A back-of-the-envelope calculation finds that, of the more than 50 countries for which there are long-run fiscal data, two-thirds saw their government-spending-to-gdp ratio increase between 1988 and 2018. America’s ratio of day-to-day public spending to gdp is eight percentage points higher than it was in 1962, when Milton Friedman wrote “Capitalism and Freedom”, a book which warned of the dangers of socialism.
Historians argue over why the public sector has a tendency to expand. In the 19th century Adolph Wagner, a German economist, suggested that as places got richer, demands on government grew. An increasingly complex production process needed more regulation and contractual enforcement. Wealthier people would also demand more public welfare provision, the theory goes, perhaps because they worried less about their own material situation and could thus turn their attention to others.

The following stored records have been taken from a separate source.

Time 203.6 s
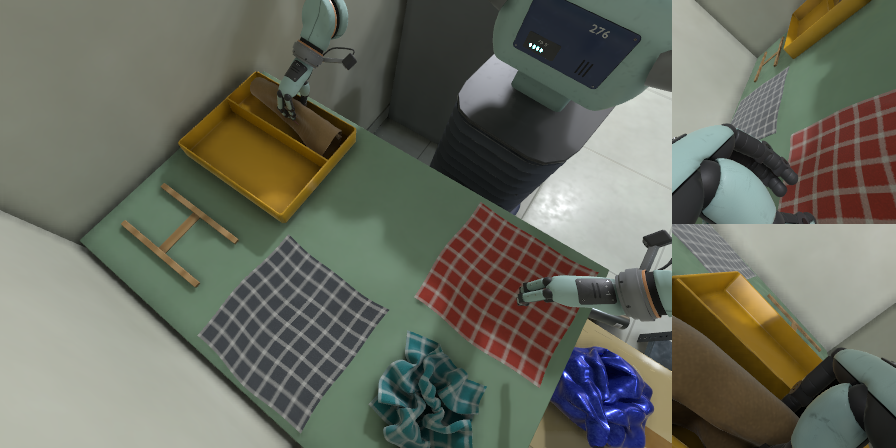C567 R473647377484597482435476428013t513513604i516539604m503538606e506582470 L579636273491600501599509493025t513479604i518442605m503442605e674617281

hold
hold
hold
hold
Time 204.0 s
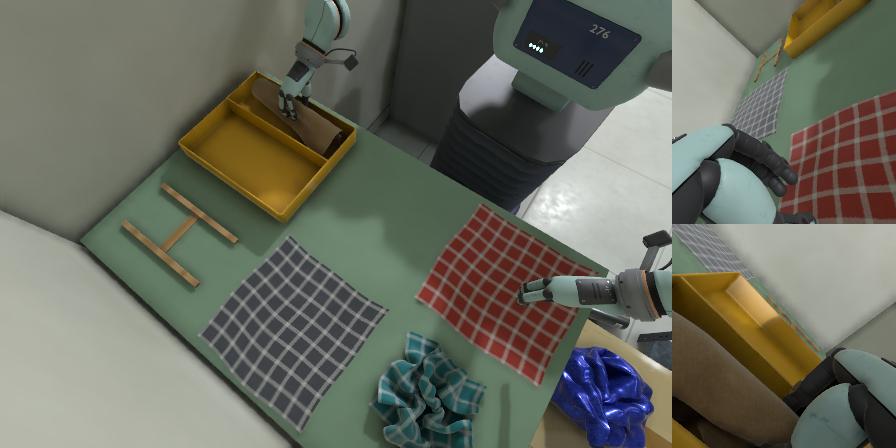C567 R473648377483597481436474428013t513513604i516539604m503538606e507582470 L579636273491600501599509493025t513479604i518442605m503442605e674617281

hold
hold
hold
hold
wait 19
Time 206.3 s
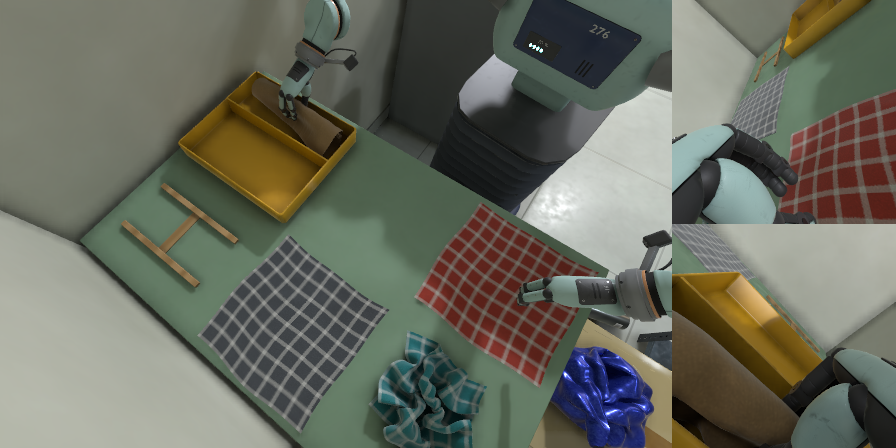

Wagner’s theories also pointed to what economists call “hysteresis” in fiscal policy. Governments may intend to boost spending only for a short while. But then expectations change, making such expansionism hard to undo. It is now common sense that the state should provide education to children at no cost to parents, or support people who are out of work. American governments have in recent decades cut the share of public spending devoted to welfare. However, it remains politically impossible to bring it down to anywhere near its level in the mid-1960s, before President Lyndon Johnson’s “war on poverty” was launched. The upshot is that while it is easy to ratchet state spending up, it is much harder to push it down.
Perhaps the most important lesson of 500 years of history, however, is that nothing has helped boost state power in Europe and America more than crises. Historians broadly agree that the growing fiscal capacity of capitalist countries from the 1700s onwards was linked to the need to fight increasingly sprawling and expensive wars, especially those using navies and where the field of battle was far from home. (The Seven Years War of 1756-63 is widely considered to be the first global war because it involved a large number of countries, often fighting in foreign theatres.)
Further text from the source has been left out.